SHBG is mainly synthesized in the liver, binding androgens in a high-fidelity manner, and thereby making it biologically inaccessible to target tissues. Several polymorphisms of the SHBG gene on chromosome 17 have been shown to alter SHBG liver biosynthesis, plasma levels, and plasma clearance efficiency, thereby regulating the distribution of androgens (Hammond, 2016). In patients with PCOS, SHBG concentrations are usually low because of elevated androgen levels, and hyperandrogenemia promotes compensatory hyperinsulinemia and insulin resistance by increasing lipoprotein and reducing insulin clearance (Shorakae et al., 2018). Hyperinsulinemia and hyperandrogenemia can hinder the secretion and synthesis of SHBG in the liver (Lim et al., 2013). Women with an SHBG deficiency showed truncated SHBG synthesis and abnormal glycosylation, which led to a significant decrease in the SHBG levels and an increase in the circulating free T levels. The D327N (rs6259) SNP was the first reported SHBG gene polymorphism, and it was found to increase the half-life of the SHBG and decrease its clearance rate, resulting in an overall increase in SHBG concentration (Cousin et al., 1998). Several studies have explored the relationship between the SHBG rs6259 SNP and serum SHBG concentration and PCOS risk, but they present conflicting results (Cousin et al., 2004; Bendlová et al., 2007; Ferk et al., 2007; Martinez-Garcia et al., 2012; Dai et al., 2015; Abu-Hijleh et al., 2016; Bhatnager et al., 2019; Liu et al., 2019). Our results showed that SHBG rs6259 was not associated with PCOS risk, which is in agreement with the results of studies by Li et al. and Liao et al. (Liao and Cao, 2020; Li et al., 2021). Additionally, Liao et al. also found that a null link between the SHBG rs727428 polymorphism and the risk of PCOS was also found under any genetic models (Liao and Cao, 2020). Due to the limited sample size and a high degree of heterogeneity among study groups, the reliability and consistency of the results may be affected.

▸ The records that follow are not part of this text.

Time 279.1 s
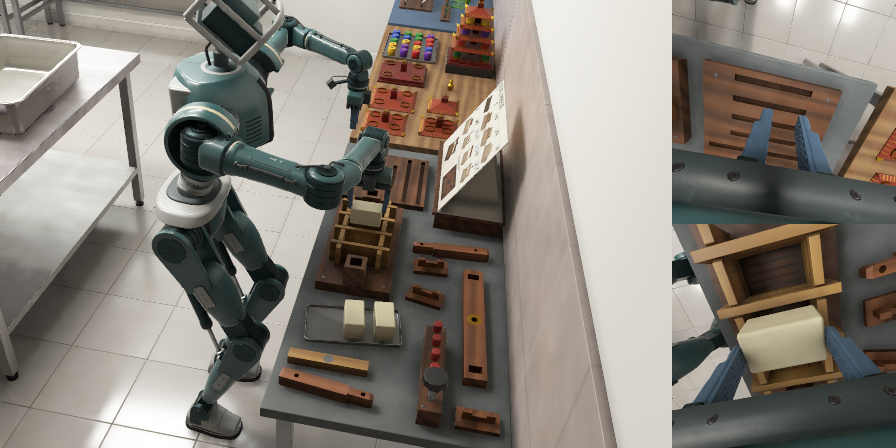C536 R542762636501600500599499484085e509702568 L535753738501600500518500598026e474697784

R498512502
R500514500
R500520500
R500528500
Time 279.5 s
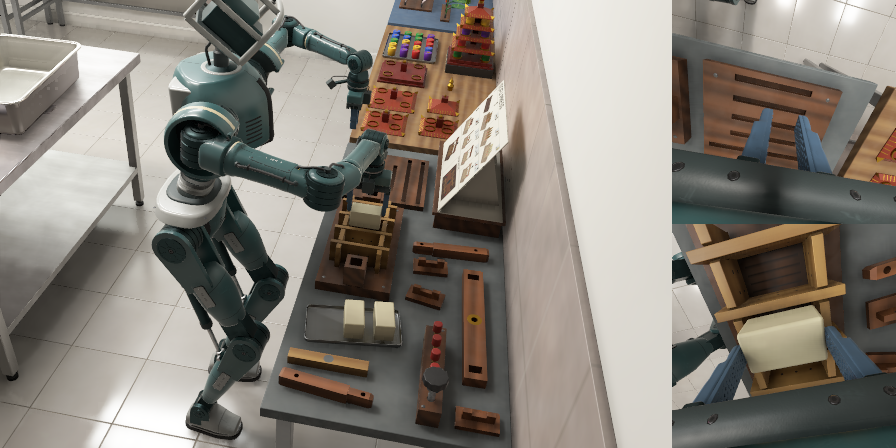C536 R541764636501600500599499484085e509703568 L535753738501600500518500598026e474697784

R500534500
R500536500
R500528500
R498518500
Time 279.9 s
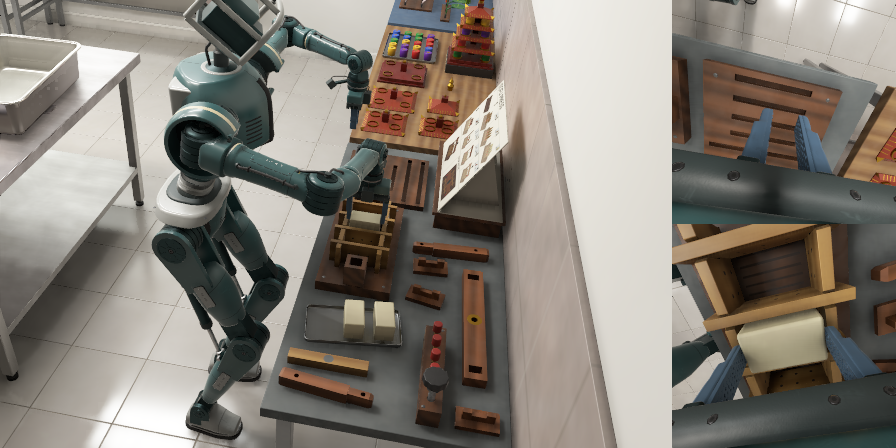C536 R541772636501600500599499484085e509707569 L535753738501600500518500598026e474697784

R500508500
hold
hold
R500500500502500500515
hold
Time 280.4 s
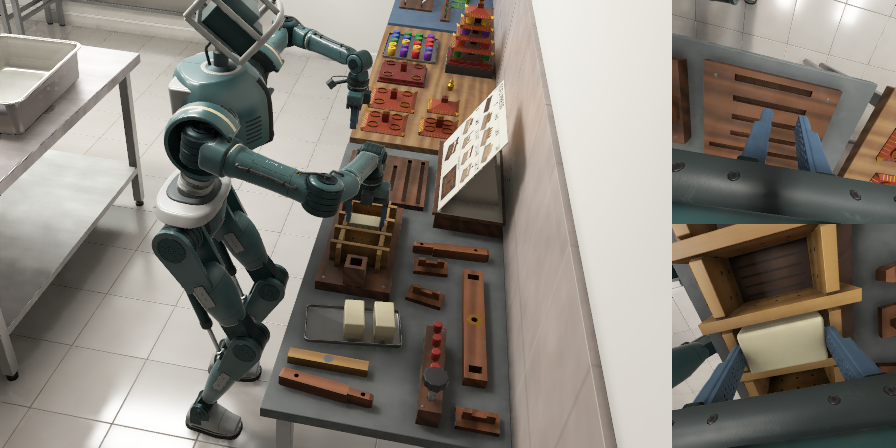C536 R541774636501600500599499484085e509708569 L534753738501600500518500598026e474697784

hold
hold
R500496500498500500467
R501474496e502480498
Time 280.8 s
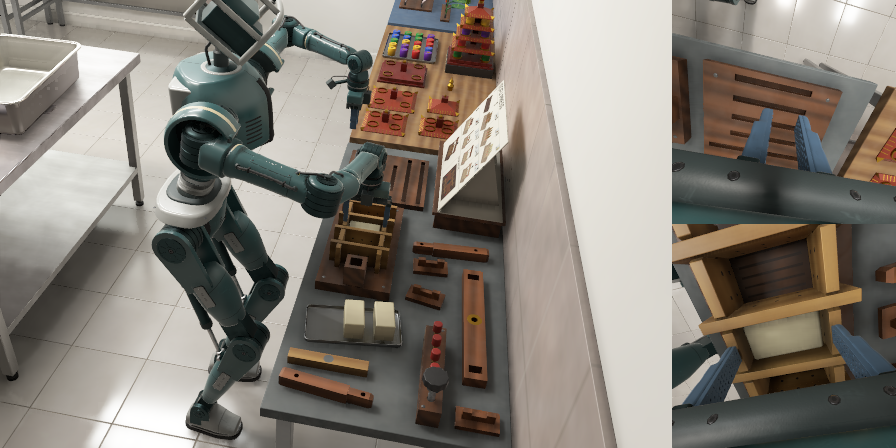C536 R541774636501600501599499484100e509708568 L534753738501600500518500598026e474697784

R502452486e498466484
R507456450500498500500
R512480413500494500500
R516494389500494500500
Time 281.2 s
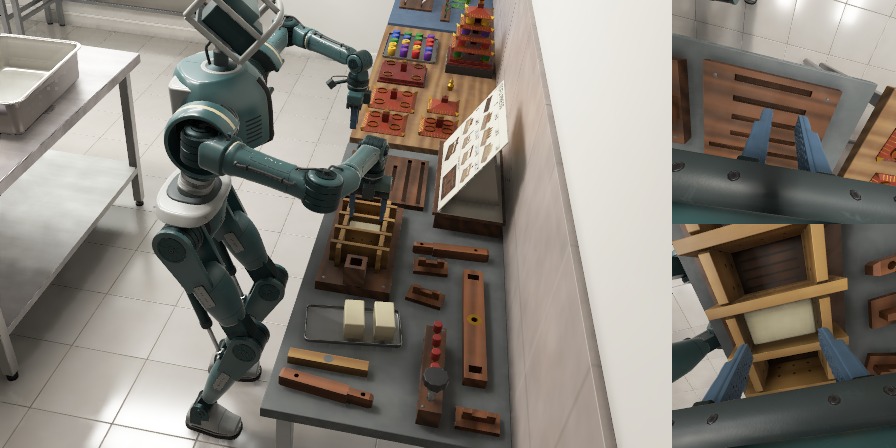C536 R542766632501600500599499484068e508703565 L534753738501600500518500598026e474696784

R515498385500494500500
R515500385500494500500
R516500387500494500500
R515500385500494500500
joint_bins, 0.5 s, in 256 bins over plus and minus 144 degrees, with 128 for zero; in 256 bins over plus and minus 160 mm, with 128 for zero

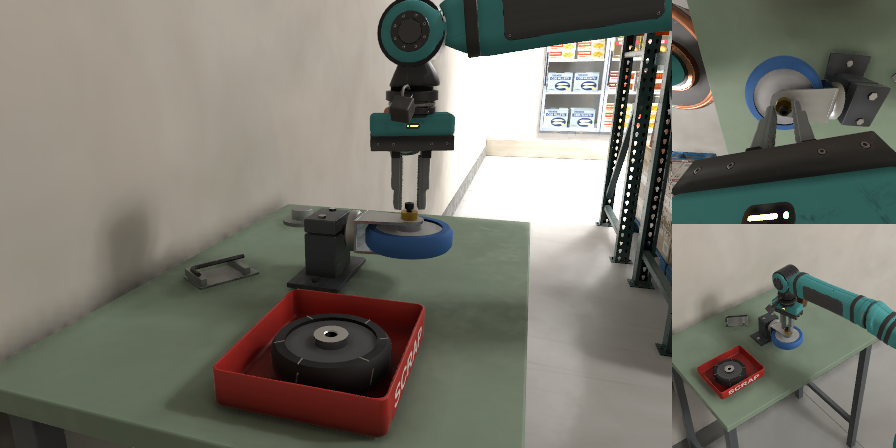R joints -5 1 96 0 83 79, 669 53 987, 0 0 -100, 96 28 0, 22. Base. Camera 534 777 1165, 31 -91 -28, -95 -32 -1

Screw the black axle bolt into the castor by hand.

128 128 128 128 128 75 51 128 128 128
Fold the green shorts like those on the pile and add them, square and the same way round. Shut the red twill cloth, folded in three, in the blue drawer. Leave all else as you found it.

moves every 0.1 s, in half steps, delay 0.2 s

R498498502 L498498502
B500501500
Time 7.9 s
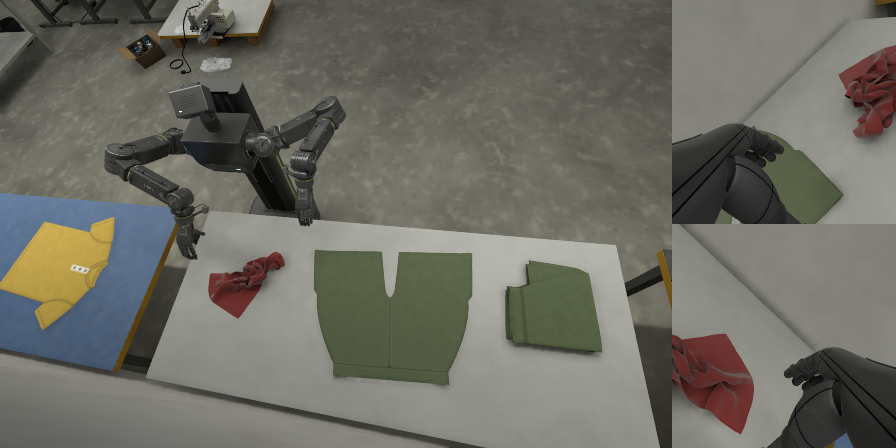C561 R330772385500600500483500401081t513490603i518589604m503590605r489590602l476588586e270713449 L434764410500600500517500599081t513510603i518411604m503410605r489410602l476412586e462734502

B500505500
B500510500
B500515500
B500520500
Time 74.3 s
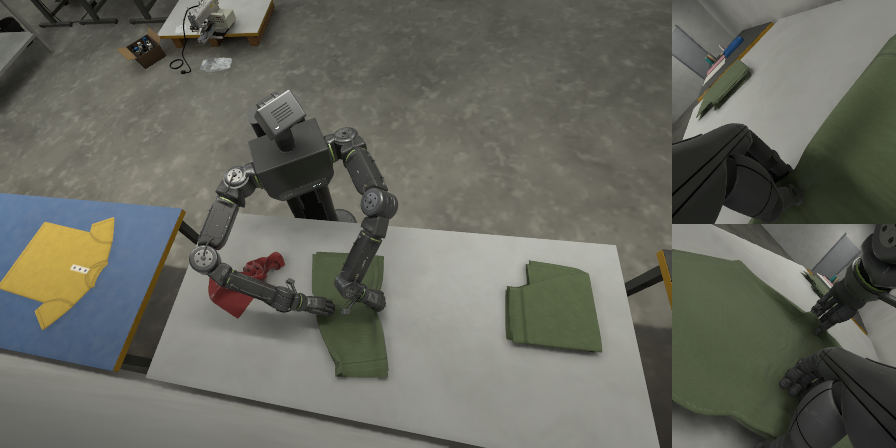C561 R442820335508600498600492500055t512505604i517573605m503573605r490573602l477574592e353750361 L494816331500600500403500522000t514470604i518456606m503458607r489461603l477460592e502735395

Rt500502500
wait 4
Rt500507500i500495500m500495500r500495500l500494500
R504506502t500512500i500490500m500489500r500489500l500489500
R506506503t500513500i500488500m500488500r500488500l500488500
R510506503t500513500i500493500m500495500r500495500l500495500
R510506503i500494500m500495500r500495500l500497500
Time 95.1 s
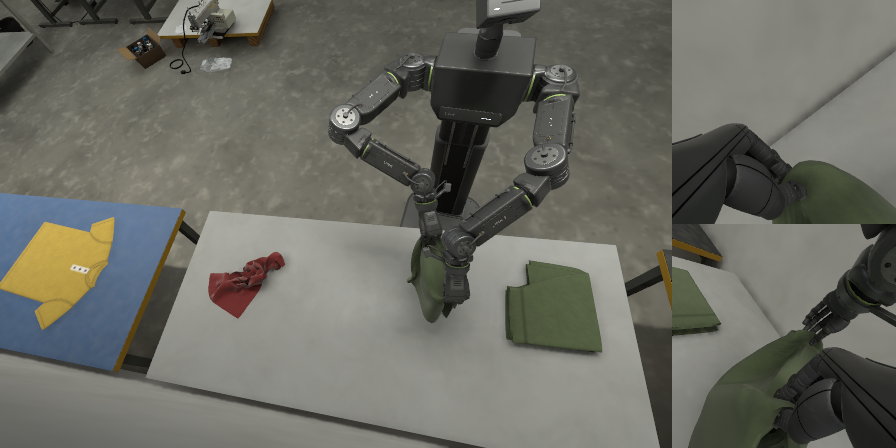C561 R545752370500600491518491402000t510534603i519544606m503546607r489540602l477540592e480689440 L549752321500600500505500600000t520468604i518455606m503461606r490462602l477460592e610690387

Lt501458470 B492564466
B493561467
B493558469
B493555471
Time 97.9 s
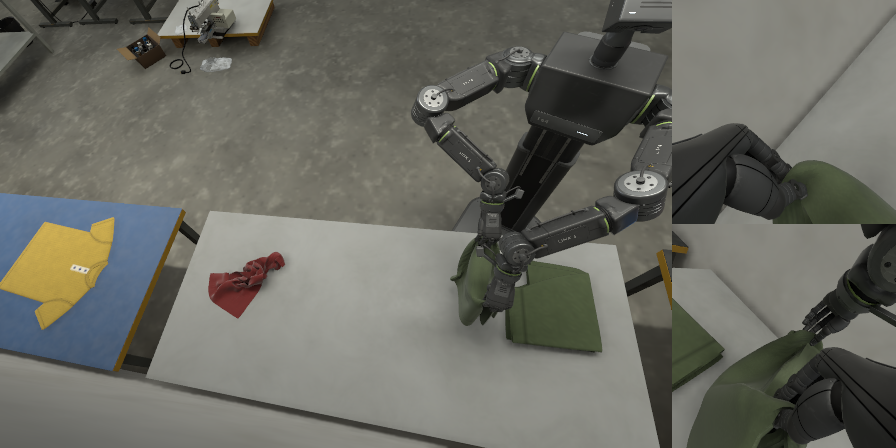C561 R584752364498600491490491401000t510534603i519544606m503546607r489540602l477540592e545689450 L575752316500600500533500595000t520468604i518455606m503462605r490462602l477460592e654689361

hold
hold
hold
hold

Our meta results confirmed that androgen synthesis related gene polymorphisms may affect ovarian function and thus affect the susceptibility of PCOS. Neuroendocrine dysfunction is a component of PCOS, mainly manifested by increased secretion of LH. LH excess associated with PCOS may be secondary to the peripheral events within the ovary, the mechanism of neuroendocrine dysfunction resulting in an elevated LH in PCOS may be an uncoupling of hypothalamic estradiol inhibition by elevated ovarian androstenedione, while elevated LH may cause hyperandrogenemia (Doi et al., 2005; Doi, 2008). Herein, we also tried to explore the relationship between serum LH level and androgen synthesis related gene polymorphism, but due to limited data, meta-analysis was not possible. Li (Li et al., 2015) and Wu (Wu et al., 2017) studied the relationship between serum LH and CYP17A1 gene polymorphisms, but reached a repulsive conclusion. Only Jin (Jin et al., 2009) studied the relationship between serum LH and CYP19A1 gene polymorphisms and found that in PCOS patients the serum LH of AA type was lower than that of GA or GG type.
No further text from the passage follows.